I would not support that argument. In my humble opinion it is not tenable in law. In my view, a police driver, like any other civil driver of a motor vehicle, owes a duty to the public to drive with due care and attention and without exposing the members of the public to unnecessary danger. The question that must be asked is this: Is it clear that the police driver, on this occasion, judged by the standard of an ordinary driver of a motor vehicle driven by an ordinary driver, on his private occasion, is to be held guilty of negligence causing the accident? The answer in this case is clearly “Yes”. To drive at an excessive speed, at lunch time, on Ngong road, and attempt to overtake in the face of oncoming traffic, even with your siren on, is, in my view, highly reckless. Now, Rule 83 of the Traffic Act, Cap 403, only gives police vehicles “priority”, but does not exempt them from the speed limit applicable to that road.

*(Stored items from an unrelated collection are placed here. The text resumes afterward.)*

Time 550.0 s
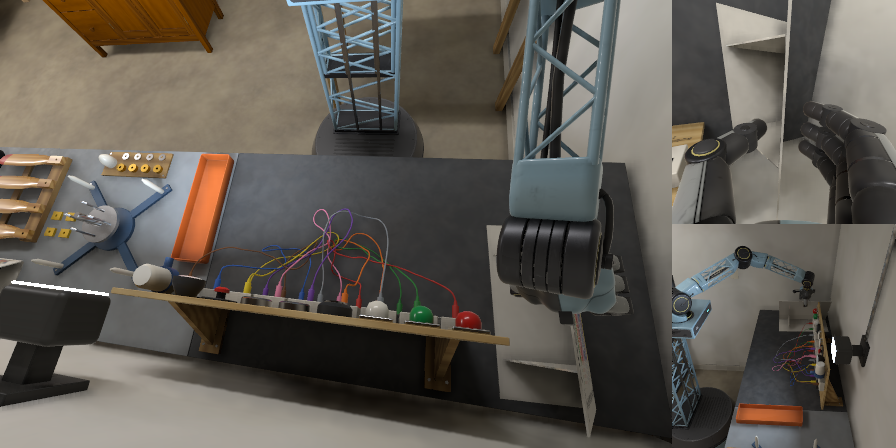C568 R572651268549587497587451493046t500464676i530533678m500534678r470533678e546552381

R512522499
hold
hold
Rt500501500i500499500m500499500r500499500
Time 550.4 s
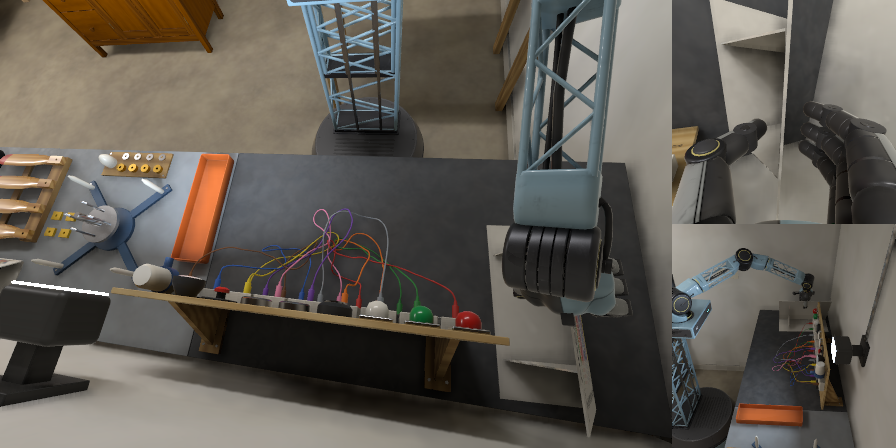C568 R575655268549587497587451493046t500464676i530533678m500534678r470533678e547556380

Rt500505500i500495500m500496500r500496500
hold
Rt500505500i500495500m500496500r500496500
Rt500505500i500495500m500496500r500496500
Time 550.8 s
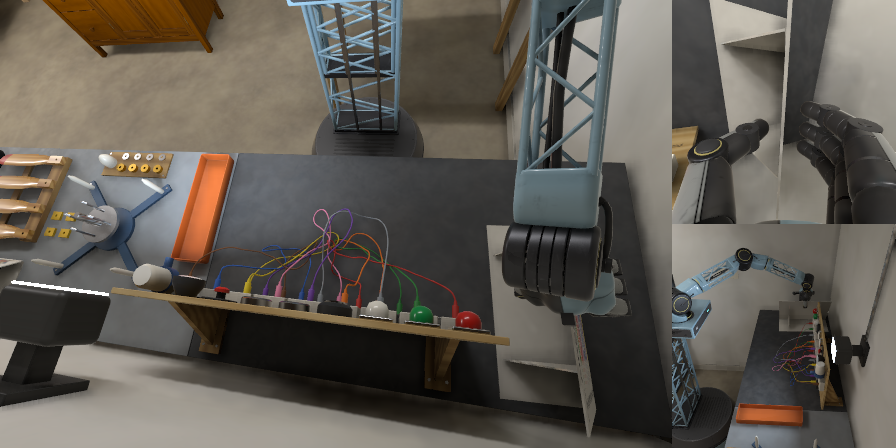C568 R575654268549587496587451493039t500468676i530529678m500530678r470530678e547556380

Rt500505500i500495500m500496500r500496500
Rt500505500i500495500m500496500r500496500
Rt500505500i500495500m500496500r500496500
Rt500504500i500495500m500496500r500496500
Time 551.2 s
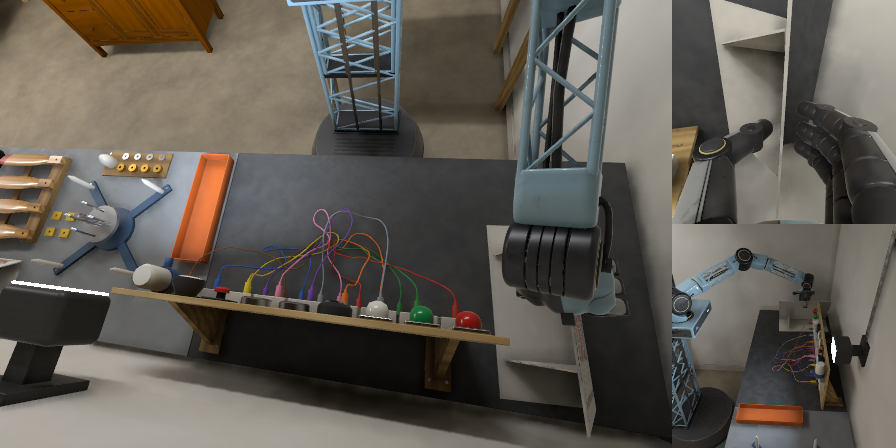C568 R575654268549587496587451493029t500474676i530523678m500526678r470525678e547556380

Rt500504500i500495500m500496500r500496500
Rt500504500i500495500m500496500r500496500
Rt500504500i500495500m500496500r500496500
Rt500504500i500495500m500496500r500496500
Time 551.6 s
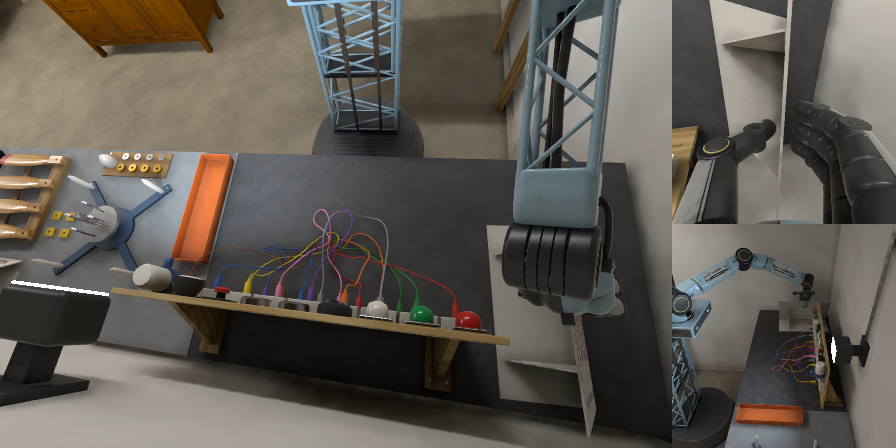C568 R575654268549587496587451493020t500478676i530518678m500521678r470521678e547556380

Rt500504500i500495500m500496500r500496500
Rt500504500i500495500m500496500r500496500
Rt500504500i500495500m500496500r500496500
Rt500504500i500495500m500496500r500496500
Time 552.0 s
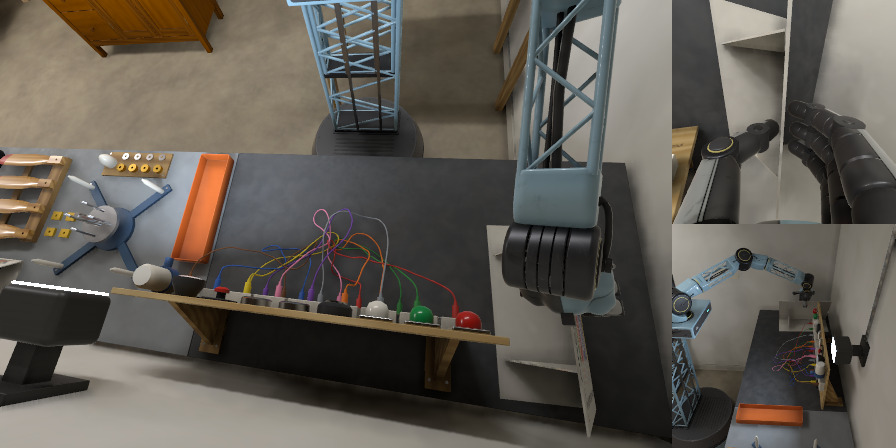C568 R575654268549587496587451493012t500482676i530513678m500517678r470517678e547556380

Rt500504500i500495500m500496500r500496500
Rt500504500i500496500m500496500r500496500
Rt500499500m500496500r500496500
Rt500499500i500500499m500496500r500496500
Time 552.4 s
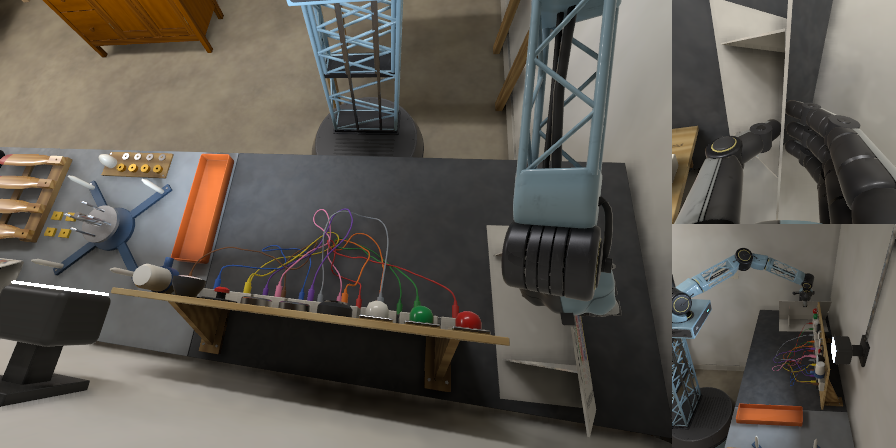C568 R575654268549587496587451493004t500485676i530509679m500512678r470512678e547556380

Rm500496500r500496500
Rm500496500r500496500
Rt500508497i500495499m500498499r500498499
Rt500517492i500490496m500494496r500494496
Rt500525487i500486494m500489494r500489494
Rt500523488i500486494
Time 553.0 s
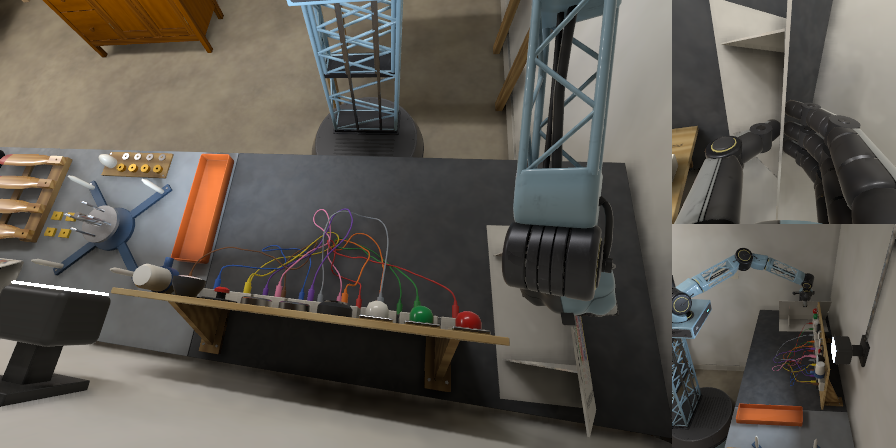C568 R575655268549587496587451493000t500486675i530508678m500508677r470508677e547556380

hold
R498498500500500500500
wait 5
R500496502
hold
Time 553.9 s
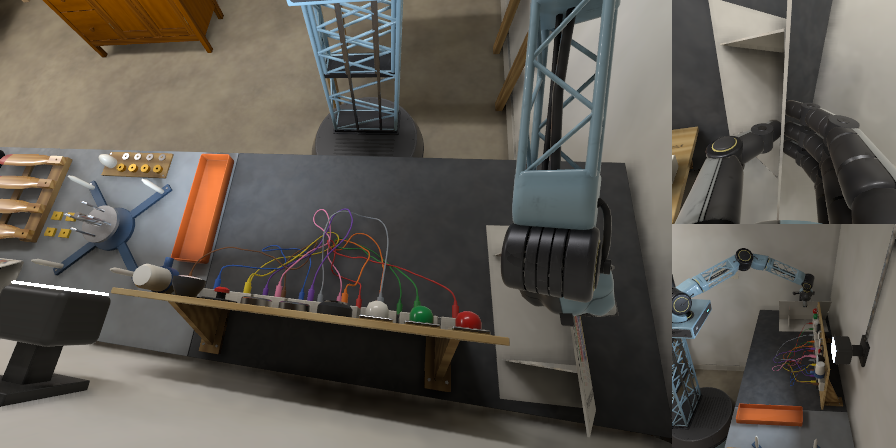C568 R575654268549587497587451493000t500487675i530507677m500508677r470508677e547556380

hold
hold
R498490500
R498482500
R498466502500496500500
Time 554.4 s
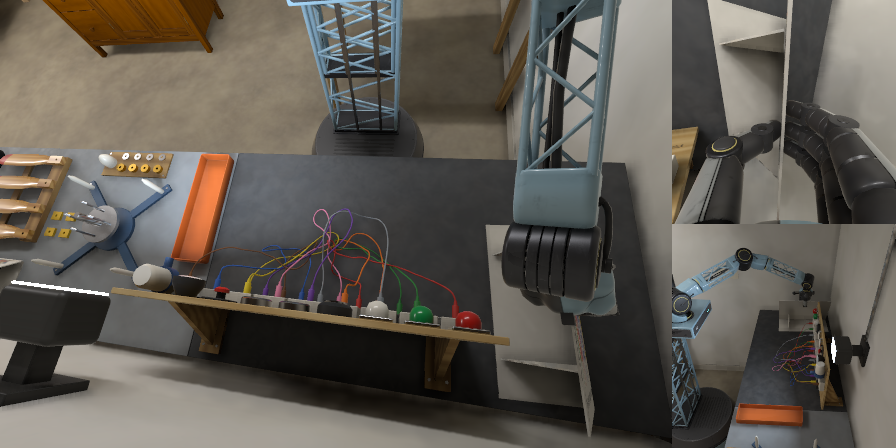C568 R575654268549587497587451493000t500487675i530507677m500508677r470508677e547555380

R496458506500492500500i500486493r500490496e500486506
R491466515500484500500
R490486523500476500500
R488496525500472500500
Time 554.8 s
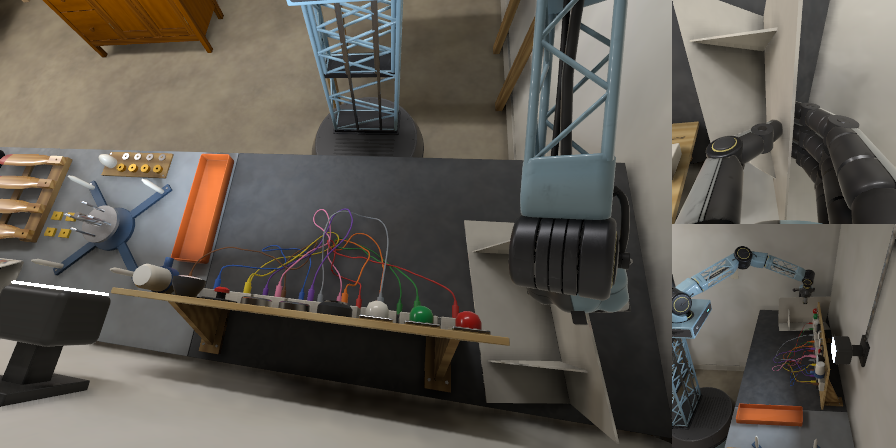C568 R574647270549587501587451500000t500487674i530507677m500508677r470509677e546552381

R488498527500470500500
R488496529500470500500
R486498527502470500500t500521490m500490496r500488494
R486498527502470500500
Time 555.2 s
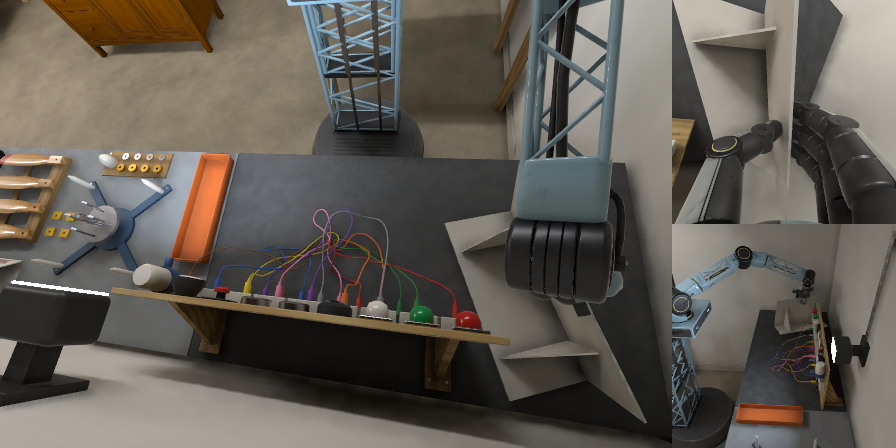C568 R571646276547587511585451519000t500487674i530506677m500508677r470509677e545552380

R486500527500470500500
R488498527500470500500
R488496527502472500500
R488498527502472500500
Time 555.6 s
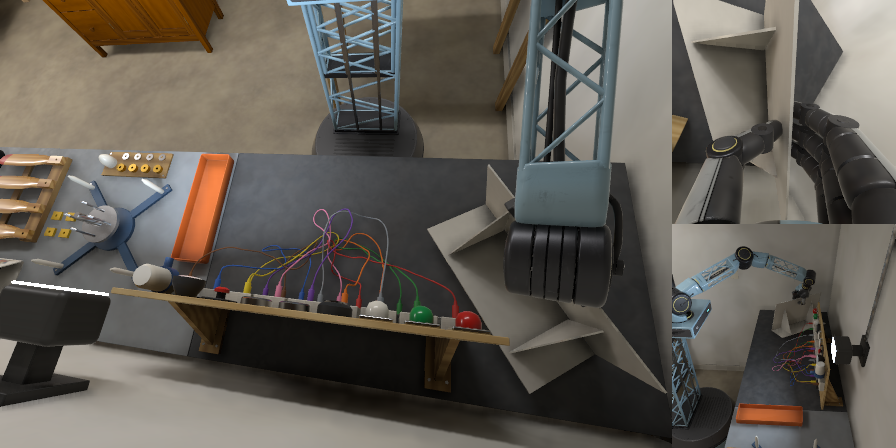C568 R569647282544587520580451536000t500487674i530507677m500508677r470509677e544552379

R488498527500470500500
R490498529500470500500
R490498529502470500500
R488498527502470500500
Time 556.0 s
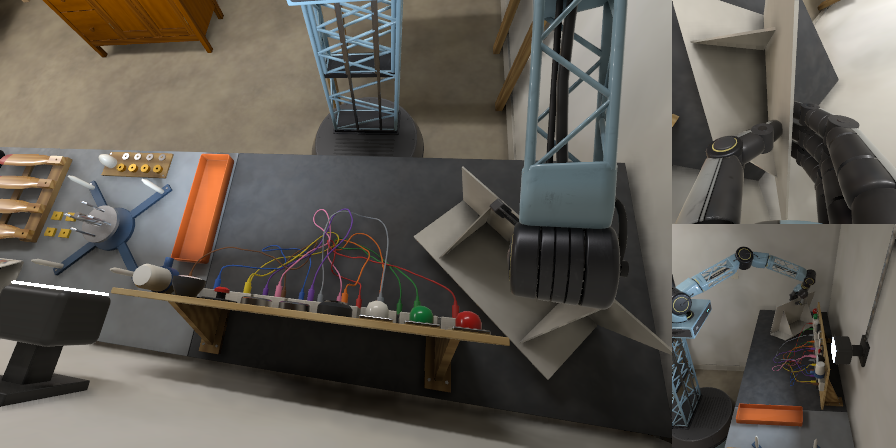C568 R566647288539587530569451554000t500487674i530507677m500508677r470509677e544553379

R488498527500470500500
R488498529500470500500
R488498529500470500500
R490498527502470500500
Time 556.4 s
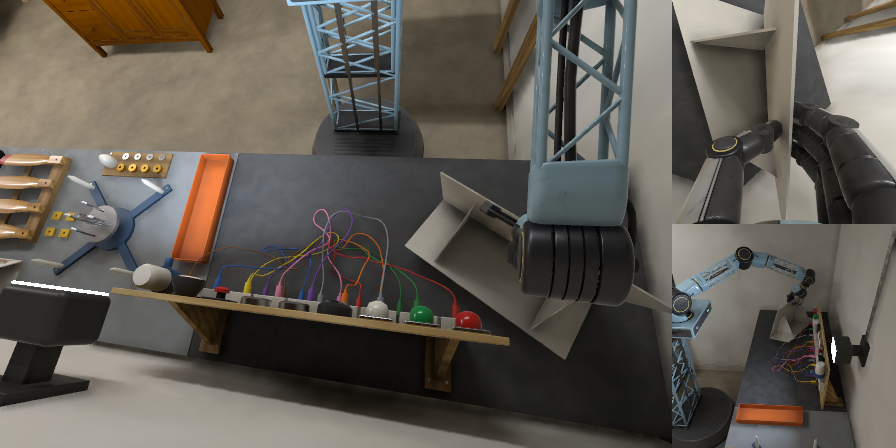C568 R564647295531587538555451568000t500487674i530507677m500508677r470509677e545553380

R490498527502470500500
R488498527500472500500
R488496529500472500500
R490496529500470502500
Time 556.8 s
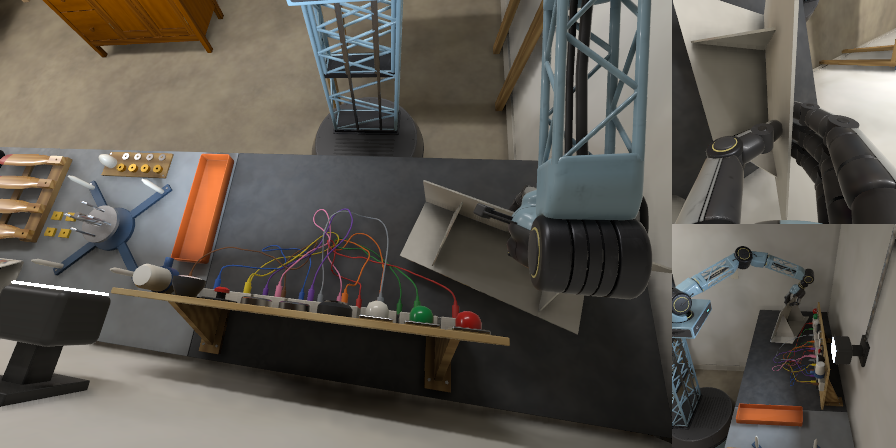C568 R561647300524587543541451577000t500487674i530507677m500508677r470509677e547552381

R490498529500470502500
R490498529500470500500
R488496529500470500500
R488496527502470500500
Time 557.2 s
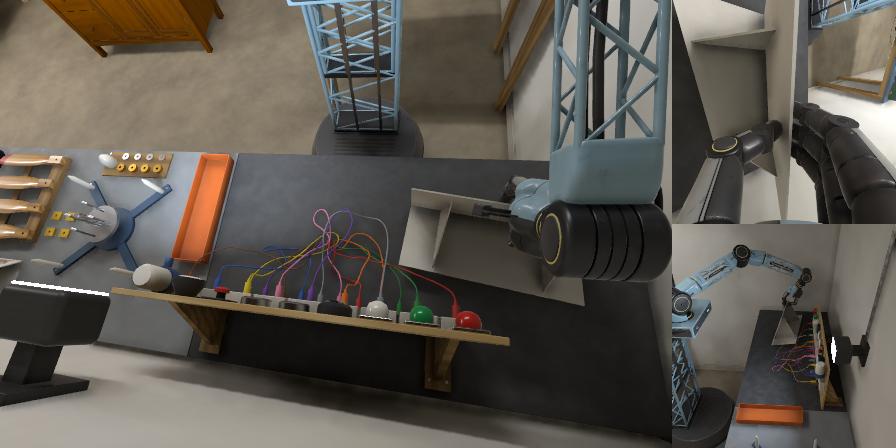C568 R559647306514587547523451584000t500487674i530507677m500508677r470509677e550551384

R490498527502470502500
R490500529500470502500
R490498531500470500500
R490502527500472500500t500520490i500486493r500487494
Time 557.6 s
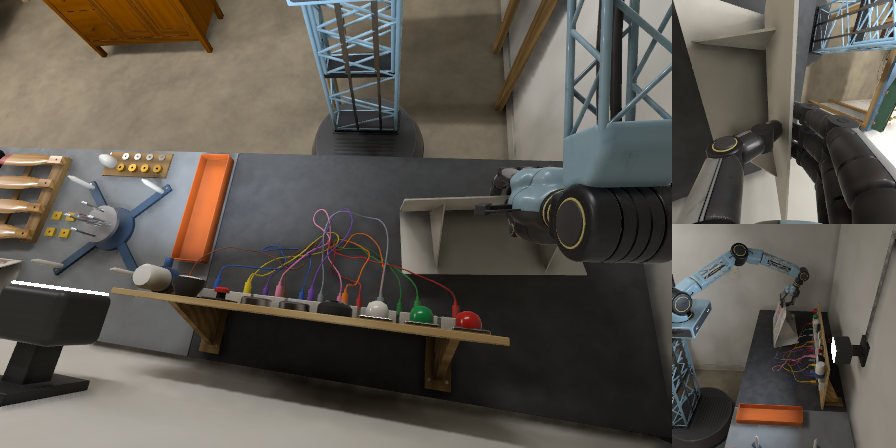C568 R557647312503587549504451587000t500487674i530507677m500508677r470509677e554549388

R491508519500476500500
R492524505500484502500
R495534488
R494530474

Rule 83 states as follows:
“Every driver shall, upon hearing the sound of any gong, bell (other than a bicycle bell) or siren indicating the approach of a police vehicle, ambulance or fire engine, at once give such vehicle right of way, and if necessary pull his vehicle to the nearside of the road and stop until the police vehicle, ambulance or fire engine has passed”.
In England, unlike here in Kenya, the Traffic Act, expressly exempts police, fire brigade and ambulance vehicles from observing the applicable speed limits. Even then, in the case of Gaynor (supra) the Court held that that section only enables the driver of such vehicles to escape criminal sanction or liability, but not the civil liability in negligence. It is, therefore, my considered view that the police driver in this case was as guilty of negligence as the bus driver, and I hold both equally liable for this accident. Accordingly, and for reasons stated, this appeal, insofar as it relates to liability, is allowed. The Judgment of the lower court is set aside to that extent, and substituted with the Judgment holding both the first and second Appellant to bear 50% of the liability; and the 2nd Respondent 50% liability. The Appellants shall have the costs of this appeal. The lower court’s judgment on quantum, and the award of costs, shall remain undisturbed.
Those shall be the orders of this court.
Dated and delivered at Nairobi this 8th day of August, 2005.